Minimum alternate tax (MAT) paid in a year is charged to the statement
of profit and loss as current tax. The company recognizes MAT credit
available as an asset only to the extent that there is convincing
evidence that the company will pay normal income tax during the
specified period, i.e., the period for which MAT credit is allowed to
be carried forward. In the year in which the company recognizes MAT
credit as an asset in accordance with the Guidance Note on Accounting
for Credit Available in respect of Minimum Alternative Tax under the
Income-tax Act, 1961 issued by the Institute of Chartered Accountant of
India, the said asset is created by way of credit to the statement of
profit and loss and shown as "MAT Credit Entitlement." The company
reviews the "MAT credit entitlement" asset at each reporting date and
writes down the asset to the extent the company does not have
convincing evidence that it will pay normal tax during the specified
period.
(j) Leases
Operating Leases
Leases where the lessor effectively retains substantially all the risks
and benefits of ownership over the lease term are classified as
operating lease.
Operating lease payments are recognized as an expense in the statement
of profit and loss on a straight line basis over the lease term.
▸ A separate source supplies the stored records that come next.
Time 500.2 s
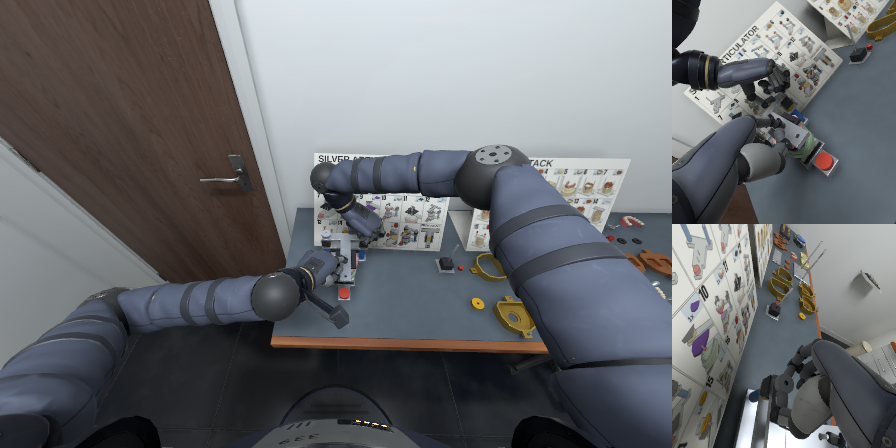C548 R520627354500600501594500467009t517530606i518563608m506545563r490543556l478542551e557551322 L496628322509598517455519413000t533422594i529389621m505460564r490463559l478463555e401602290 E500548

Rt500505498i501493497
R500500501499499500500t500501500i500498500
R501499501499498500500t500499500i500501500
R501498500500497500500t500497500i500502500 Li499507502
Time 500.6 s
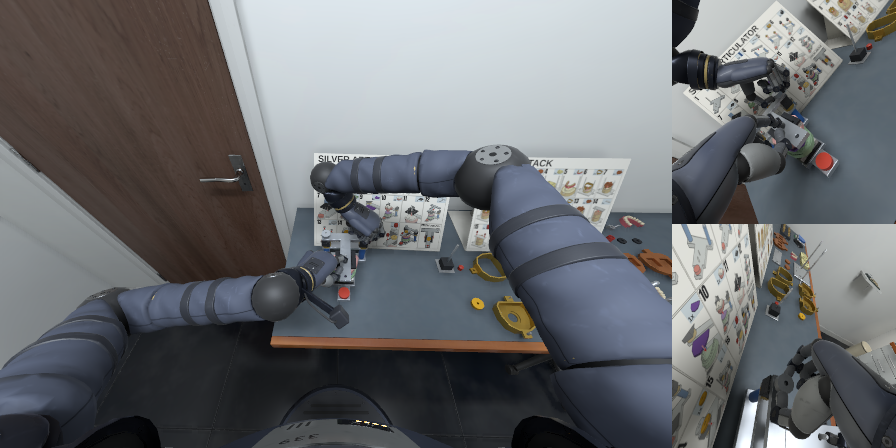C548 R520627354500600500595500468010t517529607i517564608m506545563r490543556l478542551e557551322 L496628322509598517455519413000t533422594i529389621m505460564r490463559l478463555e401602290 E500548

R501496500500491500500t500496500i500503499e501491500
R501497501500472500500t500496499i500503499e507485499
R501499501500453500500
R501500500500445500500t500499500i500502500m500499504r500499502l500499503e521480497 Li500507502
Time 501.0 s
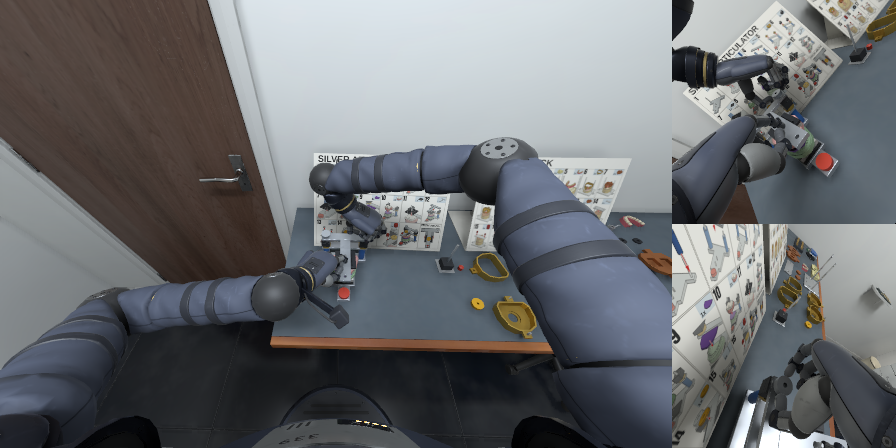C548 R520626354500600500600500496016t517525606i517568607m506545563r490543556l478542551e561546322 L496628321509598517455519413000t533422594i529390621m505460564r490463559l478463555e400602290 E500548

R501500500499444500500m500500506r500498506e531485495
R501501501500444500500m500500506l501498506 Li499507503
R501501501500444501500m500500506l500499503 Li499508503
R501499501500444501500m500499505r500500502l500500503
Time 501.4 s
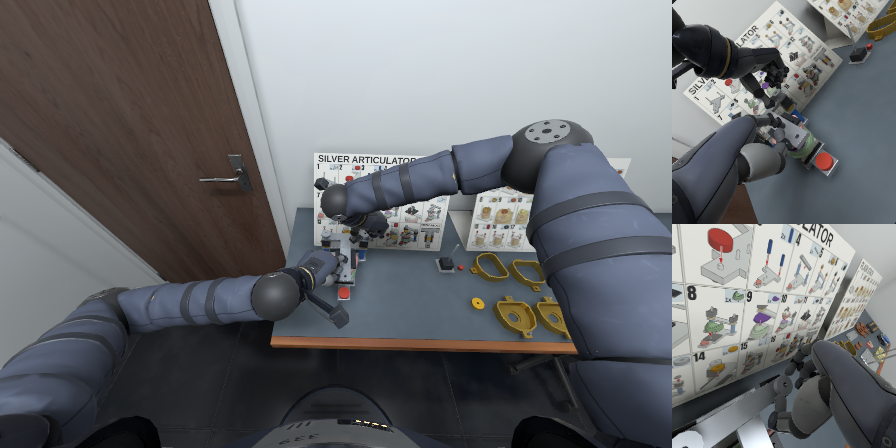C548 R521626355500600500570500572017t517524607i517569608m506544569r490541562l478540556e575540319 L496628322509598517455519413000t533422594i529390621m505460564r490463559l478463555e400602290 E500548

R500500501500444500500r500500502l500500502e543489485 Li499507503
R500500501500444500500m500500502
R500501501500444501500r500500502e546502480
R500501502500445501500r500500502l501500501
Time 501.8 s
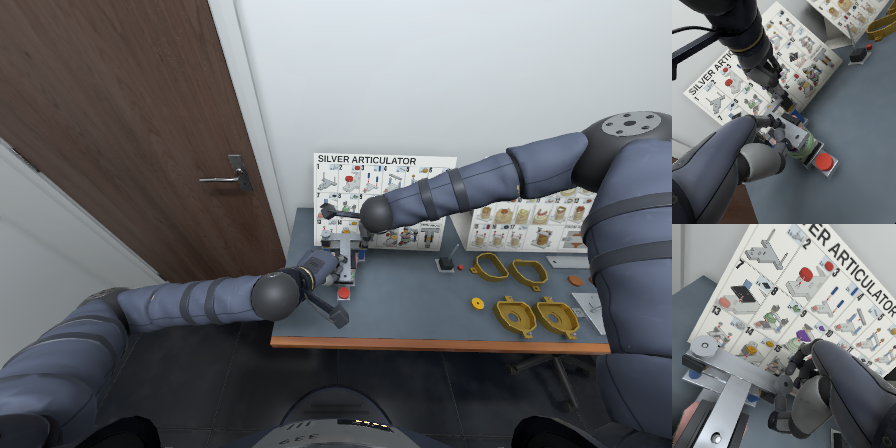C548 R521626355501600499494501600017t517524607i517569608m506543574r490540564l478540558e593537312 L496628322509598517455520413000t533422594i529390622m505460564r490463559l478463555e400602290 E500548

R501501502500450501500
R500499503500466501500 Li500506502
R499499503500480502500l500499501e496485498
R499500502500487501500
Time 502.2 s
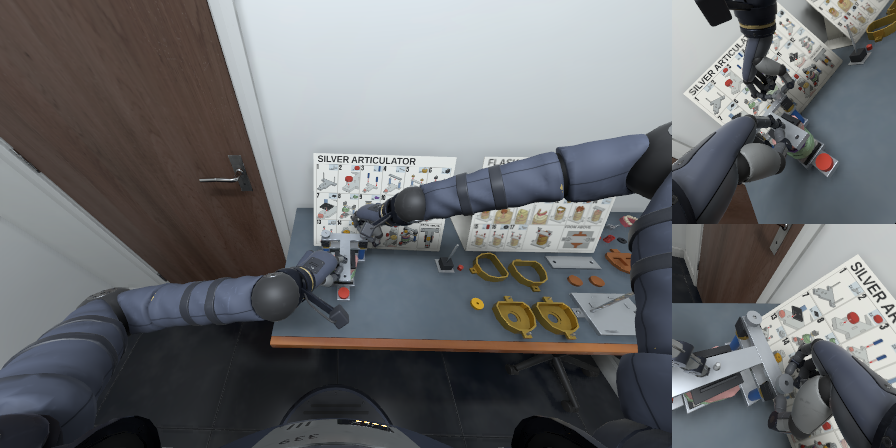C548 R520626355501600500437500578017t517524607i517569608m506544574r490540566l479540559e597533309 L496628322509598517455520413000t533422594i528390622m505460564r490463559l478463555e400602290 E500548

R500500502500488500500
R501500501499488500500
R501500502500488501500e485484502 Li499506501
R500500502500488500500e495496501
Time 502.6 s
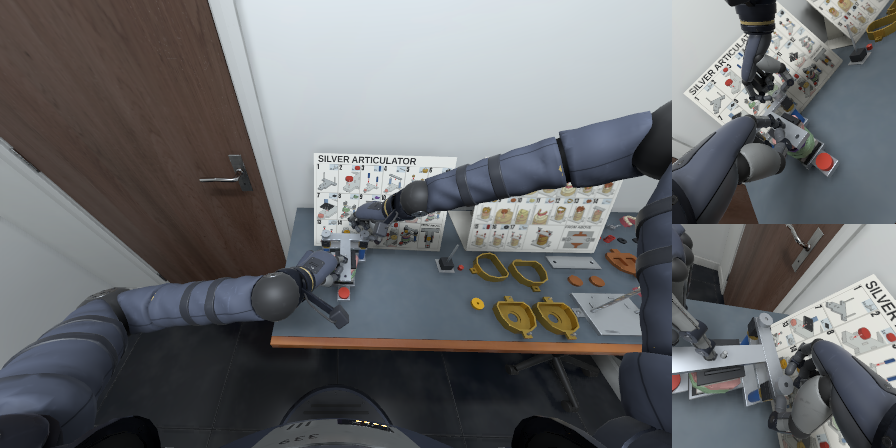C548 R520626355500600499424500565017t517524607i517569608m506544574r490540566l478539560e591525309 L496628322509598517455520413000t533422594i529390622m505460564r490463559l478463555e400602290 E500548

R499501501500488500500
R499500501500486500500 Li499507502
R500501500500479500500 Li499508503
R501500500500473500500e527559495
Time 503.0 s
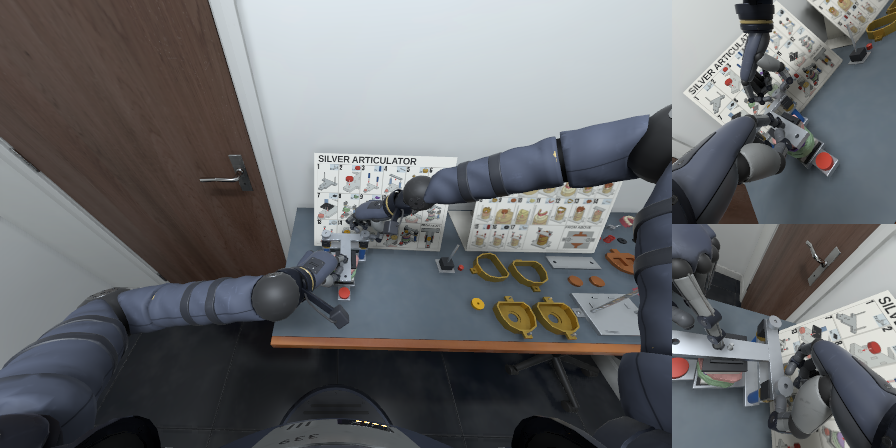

(k) Provision, contingent liabilities and contingent assets
Provision
Provisions are recognized when the Company has a present obligation as
a result of past events and it is more likely that an outflow of
resources will be required to settle the obligations and the amount has
been reliably estimated. Such provisions are not discounted to their
present value and are determined based on the management''s estimation
of the obligation required to settle the obligation at the balance
sheet date. These are reviewed at each balance sheet date and adjusted
to reflect management''s current estimates.
Contingent liabilities
A disclosure for a contingent liability is made where it is more likely
than not that a present obligation or possible obligation may result in
or involve an outflow of resources. When no present or possible
obligation exists and the possibility of an outflow of resources is
remote, no disclosure is made.
Contingent assets
Contingent assets are neither recorded nor disclosed in the financial
statements.
(l) Cash and cash equivalents
Cash and cash equivalents include cash in hand, demand deposits with
banks, other short term highly liquid investments with original
maturity of three months or less.
(m) Borrowing Cost
Borrowing Costs relating to acquisition or construction or production
of assets which take substantial period of time to get ready for its
intended use are also included as cost of such assets to the extent
they relate to the period till such assets are ready to be put to use.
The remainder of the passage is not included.